“Japan boosts military forces to counter China,” BBC News, 17 December 2013
Japan’s cabinet has approved a new national security strategy and increased defence spending in a move widely seen as aimed at China.
Over the next five years, Japan will buy hardware including drones, stealth aircraft and amphibious vehicles.
The military will also build a new marine unit, an amphibious force capable of retaking islands. …
Prime Minister Shinzo Abe, who was elected a year ago, has called for Japan to broaden the scope of activities performed by its military – something currently tightly controlled by the post-war constitution.

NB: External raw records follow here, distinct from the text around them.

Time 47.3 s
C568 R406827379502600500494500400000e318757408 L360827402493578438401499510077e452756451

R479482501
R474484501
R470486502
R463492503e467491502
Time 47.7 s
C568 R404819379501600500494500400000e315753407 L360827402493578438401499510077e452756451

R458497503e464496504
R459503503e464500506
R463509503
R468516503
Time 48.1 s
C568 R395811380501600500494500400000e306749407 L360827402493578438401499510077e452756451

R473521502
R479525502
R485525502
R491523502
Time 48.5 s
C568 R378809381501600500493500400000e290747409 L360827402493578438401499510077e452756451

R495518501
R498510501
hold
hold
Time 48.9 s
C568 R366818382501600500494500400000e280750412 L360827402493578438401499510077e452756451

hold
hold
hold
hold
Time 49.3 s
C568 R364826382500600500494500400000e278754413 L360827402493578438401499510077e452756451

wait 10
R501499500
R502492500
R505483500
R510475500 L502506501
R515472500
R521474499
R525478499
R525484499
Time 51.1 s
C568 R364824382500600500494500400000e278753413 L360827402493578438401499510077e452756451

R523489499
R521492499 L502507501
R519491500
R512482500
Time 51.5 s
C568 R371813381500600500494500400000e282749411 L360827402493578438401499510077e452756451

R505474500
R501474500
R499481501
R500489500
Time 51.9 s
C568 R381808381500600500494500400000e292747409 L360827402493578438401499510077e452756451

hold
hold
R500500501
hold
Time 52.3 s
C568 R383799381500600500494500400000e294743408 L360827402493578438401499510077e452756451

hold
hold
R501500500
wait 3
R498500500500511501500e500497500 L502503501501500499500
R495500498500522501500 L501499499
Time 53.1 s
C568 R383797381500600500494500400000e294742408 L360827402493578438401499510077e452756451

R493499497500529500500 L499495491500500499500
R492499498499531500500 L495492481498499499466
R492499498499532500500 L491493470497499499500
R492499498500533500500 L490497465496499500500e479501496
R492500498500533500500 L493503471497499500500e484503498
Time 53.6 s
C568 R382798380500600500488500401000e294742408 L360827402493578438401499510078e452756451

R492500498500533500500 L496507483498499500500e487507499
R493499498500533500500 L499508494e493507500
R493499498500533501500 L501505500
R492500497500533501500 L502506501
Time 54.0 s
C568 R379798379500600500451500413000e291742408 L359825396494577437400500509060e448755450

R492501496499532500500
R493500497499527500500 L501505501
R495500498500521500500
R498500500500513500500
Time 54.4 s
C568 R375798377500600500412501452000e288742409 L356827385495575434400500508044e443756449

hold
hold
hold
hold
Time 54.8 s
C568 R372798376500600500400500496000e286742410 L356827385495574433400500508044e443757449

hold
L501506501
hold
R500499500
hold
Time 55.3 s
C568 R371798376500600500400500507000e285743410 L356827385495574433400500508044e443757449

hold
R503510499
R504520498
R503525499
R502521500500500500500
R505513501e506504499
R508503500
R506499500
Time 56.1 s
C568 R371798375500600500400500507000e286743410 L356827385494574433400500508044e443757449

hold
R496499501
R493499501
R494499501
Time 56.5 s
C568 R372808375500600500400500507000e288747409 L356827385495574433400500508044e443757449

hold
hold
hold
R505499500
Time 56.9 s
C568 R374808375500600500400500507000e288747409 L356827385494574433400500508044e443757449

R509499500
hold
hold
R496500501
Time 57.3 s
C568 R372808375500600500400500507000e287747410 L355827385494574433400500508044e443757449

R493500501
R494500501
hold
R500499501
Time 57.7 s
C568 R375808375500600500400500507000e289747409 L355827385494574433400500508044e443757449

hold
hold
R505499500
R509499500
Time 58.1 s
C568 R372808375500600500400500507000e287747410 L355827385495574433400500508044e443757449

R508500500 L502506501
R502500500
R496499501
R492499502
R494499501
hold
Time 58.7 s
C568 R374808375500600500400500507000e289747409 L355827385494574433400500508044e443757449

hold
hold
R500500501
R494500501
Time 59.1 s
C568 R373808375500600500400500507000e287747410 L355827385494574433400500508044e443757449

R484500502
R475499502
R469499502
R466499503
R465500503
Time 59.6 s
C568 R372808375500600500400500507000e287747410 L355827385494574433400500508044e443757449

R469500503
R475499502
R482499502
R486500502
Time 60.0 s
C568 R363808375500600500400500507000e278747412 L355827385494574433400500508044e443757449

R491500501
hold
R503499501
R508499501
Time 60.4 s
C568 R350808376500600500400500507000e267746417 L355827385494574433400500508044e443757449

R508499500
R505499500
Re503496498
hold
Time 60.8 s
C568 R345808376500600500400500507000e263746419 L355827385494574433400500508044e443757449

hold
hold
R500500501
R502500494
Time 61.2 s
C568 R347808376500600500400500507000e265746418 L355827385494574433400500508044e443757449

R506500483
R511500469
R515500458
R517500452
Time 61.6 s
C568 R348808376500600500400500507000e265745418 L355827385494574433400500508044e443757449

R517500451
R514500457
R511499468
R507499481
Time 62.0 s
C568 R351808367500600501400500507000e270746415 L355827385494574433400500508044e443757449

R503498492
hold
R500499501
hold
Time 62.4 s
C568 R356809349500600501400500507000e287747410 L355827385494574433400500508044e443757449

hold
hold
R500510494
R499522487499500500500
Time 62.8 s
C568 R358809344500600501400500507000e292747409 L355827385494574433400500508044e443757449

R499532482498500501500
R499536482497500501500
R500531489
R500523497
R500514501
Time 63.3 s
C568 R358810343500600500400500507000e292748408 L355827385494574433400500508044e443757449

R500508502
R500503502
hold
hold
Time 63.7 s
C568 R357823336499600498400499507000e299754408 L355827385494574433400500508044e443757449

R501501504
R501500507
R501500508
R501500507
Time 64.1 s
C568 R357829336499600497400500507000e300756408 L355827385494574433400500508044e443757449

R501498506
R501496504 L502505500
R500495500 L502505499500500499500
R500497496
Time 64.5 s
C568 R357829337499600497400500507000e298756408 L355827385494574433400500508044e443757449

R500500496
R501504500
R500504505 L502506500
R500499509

He has also established a National Security Council that can oversee key issues.
Approving the national security strategy made Japan’s foreign and security policy “clear and transparent – for both the Japanese people and all the world to see”, he said.
Spending over the five years is expected to amount to 23.97 trillion yen ($232bn, £142bn), a rise of 2.6% once billions of yen in cost savings are taken into account.
Japan plans to buy anti-missile destroyers, submarines, 52 amphibious vehicles, surveillance drones, US fighter planes and 17 Boeing Osprey aircraft, capable of vertical take-off. …
Rupert Wingfield-Hayes BBC News, TokyoFor a country that, according to its constitution, does not maintain any army, navy or air force, Japan spends an awful lot of money on defence.
Of course, Japan does have a military, a large and modern one. But it was designed in the days of the Cold War to protect Japan against an invasion from the north, from Russia.
But over the last 10 years, China has transformed its military at an astonishing rate. Then last year, a long simmering dispute over a tiny group of islands in the east China suddenly burst on to the front pages.